ASD Participants Demonstrate Decreased GABA+/Cr

A significant main effect of Diagnosis was observed, F(1,54)=7.83, p<0.01, demonstrating that the ASD group exhibited less relative cortical GABA than the TD group (TD=0.31±0.01GABA+/Cr, ASD=0.28±0.01GABA+/Cr, Figure 2A). Notably, a significant main effect of voxel Gray Matter Fraction was not observed, (F(1,44)=1.02, p>0.1) between groups, and furthermore Gray Matter Fraction did not account for significant variance above that accounted for by Age and Diagnosis (R2 change=0.027, p>0.1).

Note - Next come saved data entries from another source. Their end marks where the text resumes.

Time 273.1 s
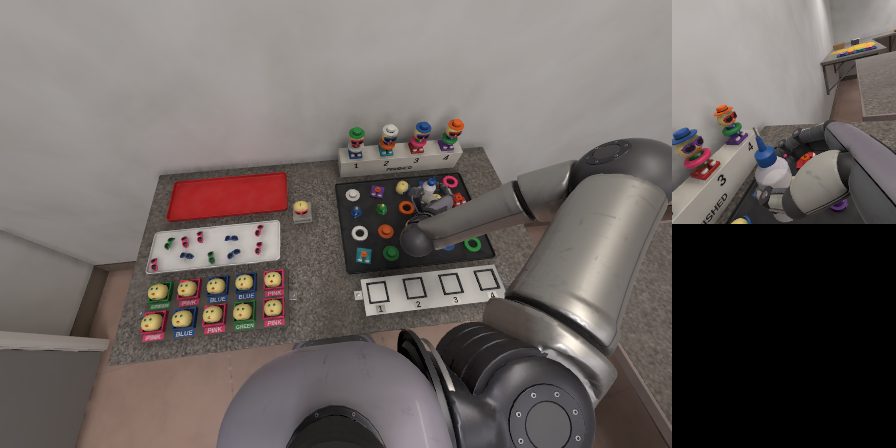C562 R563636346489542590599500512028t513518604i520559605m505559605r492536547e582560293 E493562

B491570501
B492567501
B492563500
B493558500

The Typical Relation of Relative Cortical GABA to Gamma-Band ITC is not Apparent in ASD

To address the potential influence of outliers on subsequent regression analyses, robust regressions were utilized. Across the whole study population, gamma-band ITC was significantly correlated with relative cortical GABA+ (intercept beta=0.025, slope beta=0.126, t(55)=2.73, p<0.01; Figure 3C). This relationship was marginally significant in the TD group (intercept beta=0.025, slope beta=0.133, t(25)=1.92, p<0.1; Figure 3C), and not significant for the ASD cohort (intercept beta=0.036, slope beta=0.078, t(28)=1.03, p>0.10; Figure 3C). No relationship between GABA+/Cr and evoked power were observed either across the whole study population, or within diagnostic groups (p>0.1). To ensure that the association between STG GABA+/Cr and auditory gamma-band coherence extended to the whole age-range of TD subjects, further analyses investigated the effect of age on this relationship.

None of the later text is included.